1
votes

We realized that setting the charset on MySQL 5.7.20 to utf8 doesn't actually store all unicode/emoji characters. We are testing migrating the charset to utf8mb4. In order to test we reviewed the schema before and after the migration for inconsistencies. For instance before migration a dump of db/schema.rb before migration using rake db:schema:dump appears as follows (this is just a snippet):

create_table "events", id: :bigint, unsigned: true, force: :cascade, options: "ENGINE=InnoDB DEFAULT CHARSET=utf8" do |t|
  t.string "event_type"
  t.string "system"

We then migrate with the following commands in a Rails migration:

execute "ALTER TABLE events CHARACTER SET utf8mb4 COLLATE utf8mb4_unicode_ci;"
execute "ALTER TABLE events CHANGE event_type event_type VARCHAR(191) CHARACTER SET utf8mb4 COLLATE utf8mb4_unicode_ci;"
execute "ALTER TABLE events CHANGE system system VARCHAR(191) CHARACTER SET utf8mb4 COLLATE utf8mb4_unicode_ci;"

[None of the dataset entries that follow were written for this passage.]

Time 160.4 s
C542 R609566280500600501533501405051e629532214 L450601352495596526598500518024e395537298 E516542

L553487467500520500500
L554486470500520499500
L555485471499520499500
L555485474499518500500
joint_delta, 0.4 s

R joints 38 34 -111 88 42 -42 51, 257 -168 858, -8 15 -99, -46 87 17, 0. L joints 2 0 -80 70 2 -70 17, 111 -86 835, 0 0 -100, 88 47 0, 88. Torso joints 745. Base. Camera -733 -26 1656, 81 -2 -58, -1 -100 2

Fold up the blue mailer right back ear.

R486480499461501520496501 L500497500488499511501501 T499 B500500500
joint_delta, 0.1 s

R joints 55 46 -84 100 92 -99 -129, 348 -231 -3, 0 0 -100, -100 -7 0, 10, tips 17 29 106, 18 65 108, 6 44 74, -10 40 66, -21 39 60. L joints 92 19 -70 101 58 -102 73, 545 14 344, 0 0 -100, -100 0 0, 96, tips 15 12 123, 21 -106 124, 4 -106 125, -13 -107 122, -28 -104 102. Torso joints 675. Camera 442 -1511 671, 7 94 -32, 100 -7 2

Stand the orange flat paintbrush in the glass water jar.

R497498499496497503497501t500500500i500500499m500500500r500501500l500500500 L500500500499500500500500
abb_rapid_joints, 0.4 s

And then after migration we see the same snippet as follows:

create_table "events", id: :bigint, unsigned: true, force: :cascade, options: "ENGINE=InnoDB DEFAULT CHARSET=utf8mb4 COLLATE=utf8mb4_unicode_ci" do |t|
  t.string "event_type", collation: "utf8_general_ci"
  t.string "system", limit: 191

The new version of the column "system" looks correct, with the adjusted max length and collation apparently now defaulting to utf8mb4_unicode_ci as specified. But "event_type" appears not to have migrated, with no adjustment to max length and the collation still set to utf8.

The migration commands are identical and no errors were shown during the migration.

Why the difference? We migrated many varchar columns, and some came out each way with no apparent pattern. Both columns are indexes.

Is the unchanged event_type max length really a problem as long as we don't actually store anything > 191 chars in it?

We are using Rails 5.1.3 and Ruby 2.4.1.

1

1 Answers

0
votes

Setting table row format to dynamic fixes index issues.